Back in the old souposphere days, here's how I launched my huge 600-ton rover: Basically, the rover itself was close enough to symmetry on both axes that a mounting point under the center connector would stay balanced. The huge (12000-ton) stack of rockets below the rover was an SSTO launcher (fully recoverable, other than the fuel of course), and once in orbit the skyhook on top would draw fuel from the rover's tanks for the rest of the trip. (After landing on Mun and refilling all of the fuel tanks, the skyhook detached and flew up to Mun orbit to act as an emergency fuel depot.) With the new atmosphere model, that sort of design might have a bit more drag than it used to, but it should still work given the raw power of the booster.

It's doable. Back in olden days (0.23ish), I'd send this 300-ton rover to Mun: It was a mobile Kethane miner, using a number of parts from other mods. But, the wheels were stock, so it'd work for your contract. The downside was that it was only designed as a 1-man rover, but had the capacity to hold far more. I tweaked the design a bit, but I did this in three or four separate versions so I know it's workable. I later switched to even larger rovers, and that necessitated the use of caterpillar treads from a mod: That's a 600-ton megarover in the background (default crew of 3, but can hold 9), and a 25-ton smaller rover (also a kethane refinery) in the foreground. The smaller rover uses stock wheels, but it doesn't have enough crew for those contracts. I highly recommend using treads, though, simply because of the fact that they don't rip themselves apart under even minor shears. (They do have a very poor top speed, though. That huge rover tops out at about 12m/s; those 5m KW fuel tanks are really heavy when loaded.) Honestly, though, all of those base construction contracts are simple because of one simple flaw: a lander qualifies, as long as you stick any necessary parts (docking ports, antennae, wheels) on the side as necessary. The wheels don't have to touch the ground, the ports don't have to be reachable, etc., they just have to be on the craft (even inside a cargo bay). In my career I'm still in the second tier of techs, and I've got a 7-man lander (3-man pod plus hitchhiker) that I use for quick astronaut training. (One trip to Mun or Minmus with Jeb piloting, and POOF, a half-dozen level 2 kerbonauts!) I stick a couple extra parts on it, and suddenly it's completing my orbital station contracts as well for big money. I'm just about to send it to Duna and Ike for HUGE profits, as soon as I unlock the LV-N for my transfer burn.

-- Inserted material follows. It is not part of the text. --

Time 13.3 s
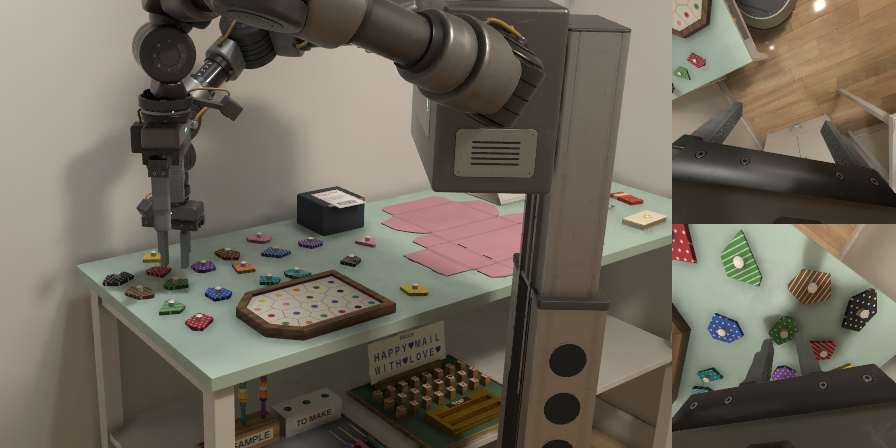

If you're going out to Jool's moons for something like this, just forget the solar panels altogether. They're really expensive, but go with RTGs; one RTG can offset the drain from that scanner, although it'd take 12 to produce enough electricity to keep an ion going at full thrust. Realistically, I'm planning my ion probes to use four of the things and run at 33% thrust once I'm near Jool. If you're only using this probe to scan each moon once and then leave, you could even do it with fuel cells, but I prefer probes that can stick around to fulfill science contracts as well so that's not really an option. Back in ye olden days, that's exactly what I'd do with my Kethane and Karbonite fuel networks. Pol was the primary fuel depot for the Jool system, and I'd keep one refinery there and one tanker down at Laythe. I'm planning on doing the same with the new system, although it's also handy to have a land-based refinery (using a large rover) that can meet up with already-landed vessels. I had small 20-30 ton rovers and huge 600-ton megarovers for this sort of role, and it worked nicely.